Меньше всего публика знает наше искусство. В музыке они судят осторожнее. Может быть, потому, что они ежедневно видят, как их дети долбят гаммы или выводят линии по указке учителя-художника. Из этих примеров публика заключает, что для того, чтобы быть музыкантом или художником, надо чему-то учиться, что-то знать. Наших работ, которые проходят или в уединении, или на репетиции, куда никого не пускают, она не знает и потому думает, что их нет. Если есть талант — крой, нет — ничего не выйдет.
Что публика? Мало ли артистов, которые так думают. Таких артистов подавляющее большинство. А критики? Разве не то же самое?
Кто из этих олимпийцев бывал на репетициях, изучил психологию творчества, учился драматическому искусству, о котором он призван судить? Знакомство с литературой, несколько опытов никуда не годных в случайных любительских спектаклях, два-три просмотра репетиций в настоящем театре, несколько книг об искусстве (есть обрывки мыслей, но ничего систематического), бойкое перо — критик готов.
Нагляднее всего видишь невежество критики и публики на простых репетициях. Где опытный глаз и чувство догадываются, что выйдет из творчества и чего не хватает, — на этих репетициях профаны ведут себя совершенно так же, как и на спектаклях. Если интересно — хвалят, если скучно — предсказывают с апломбом провал и критикуют то, что понятно всем без критики, часто хвалят то банальное, в изгнании чего и состоит репетиция. Особенно забавно их удивление, когда они увидят спектакль в законченном виде: «Какие успехи!» Мы улыбаемся, так как знаем причину успеха. Тогда актер не играл и говорил по суфлеру — теперь он живет, и суфлер молчит. Это огромная разница.

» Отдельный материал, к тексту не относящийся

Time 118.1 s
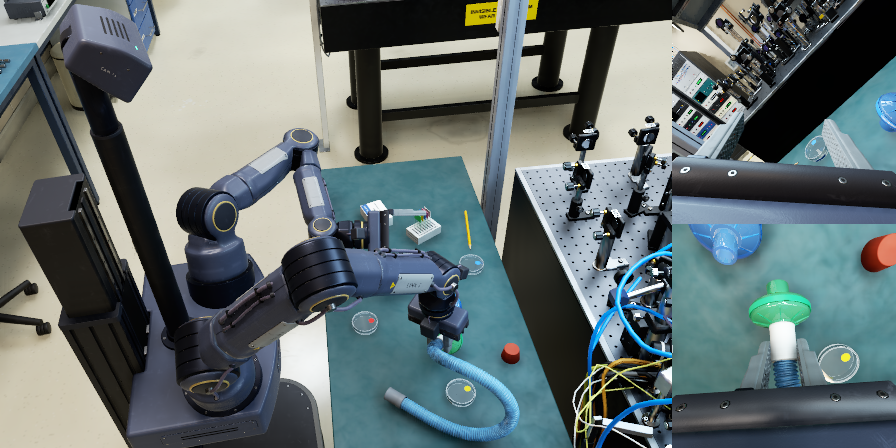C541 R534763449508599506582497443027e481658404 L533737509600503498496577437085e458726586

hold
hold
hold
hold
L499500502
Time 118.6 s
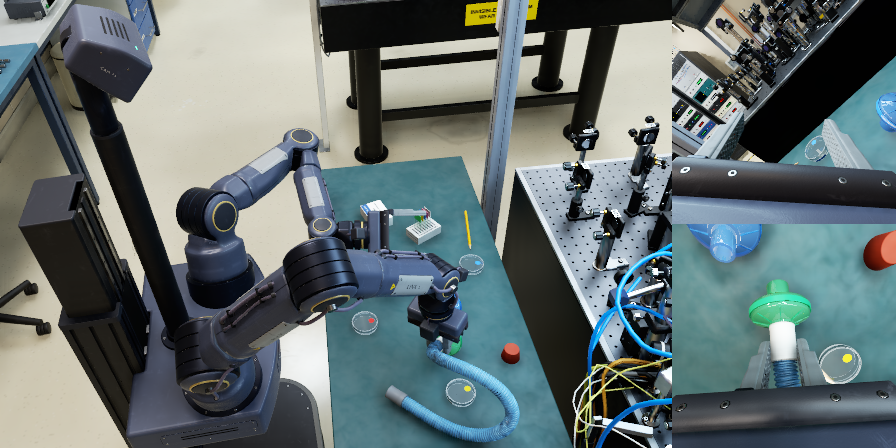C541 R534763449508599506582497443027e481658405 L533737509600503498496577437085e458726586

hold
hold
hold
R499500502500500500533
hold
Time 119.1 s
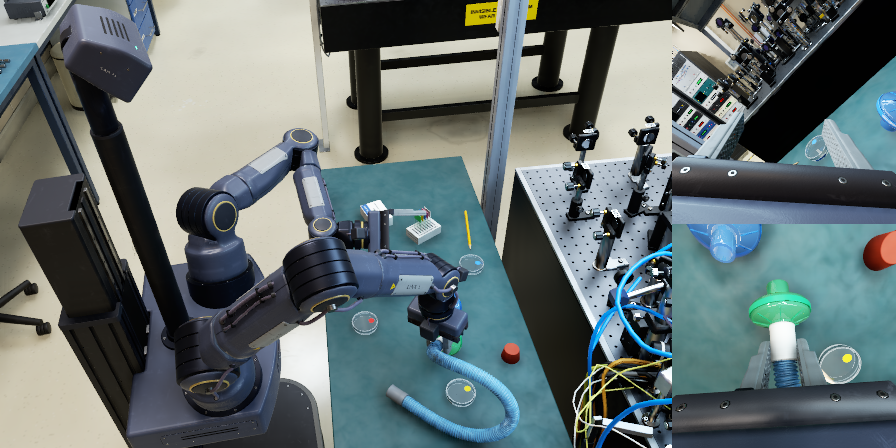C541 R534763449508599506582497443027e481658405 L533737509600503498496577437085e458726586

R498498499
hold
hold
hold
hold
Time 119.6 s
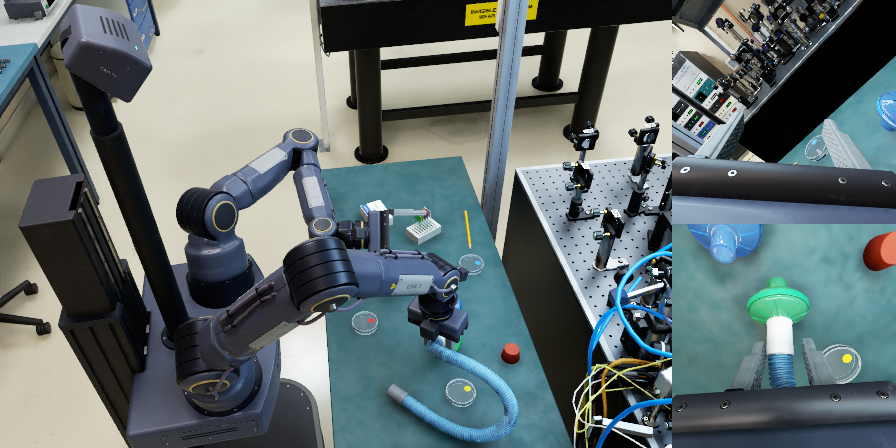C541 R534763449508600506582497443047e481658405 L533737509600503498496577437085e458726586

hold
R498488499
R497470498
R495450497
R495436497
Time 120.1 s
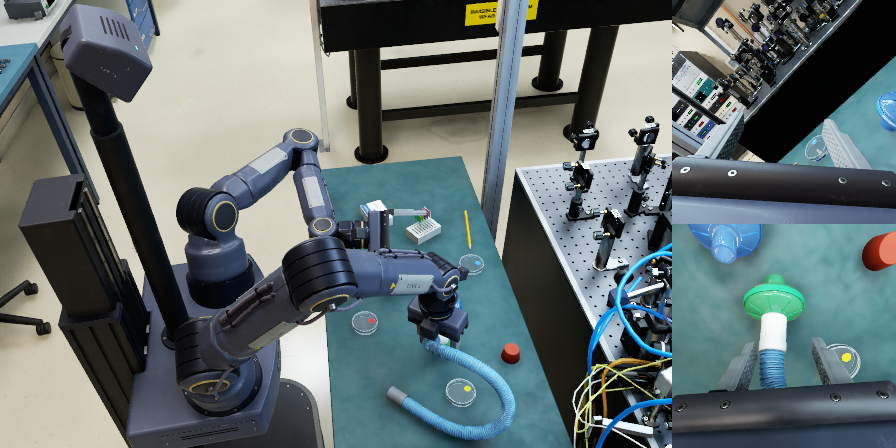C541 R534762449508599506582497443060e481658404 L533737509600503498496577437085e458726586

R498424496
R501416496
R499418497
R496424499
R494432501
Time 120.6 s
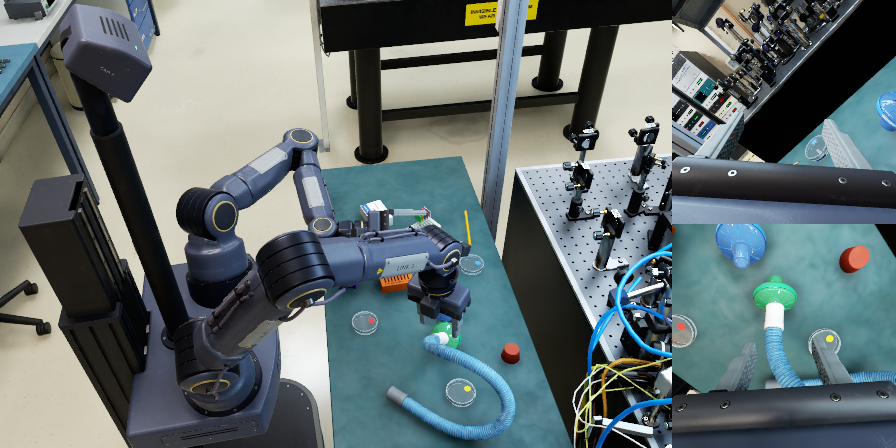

Более скромные стушевываются на репетиции и скучают или забавляются видом актеров вблизи. Чтоб оправдать свое невежество, в котором никто еще не сознался, они разводят руками и непременно отвечают: «Конечно, я не специалист, и потому я не могу еще судить об целом по репетиции. Вам виднее». И в этой скромной фразе {385} звучит, что я, мол, судить могу, но по спектаклю, а не по репетиции. Это лишь половинное сознание невежества. Настоящего ответа: «Я профан и ничего в этом искусстве не понимаю» — я не слыхал ни разу в моей жизни.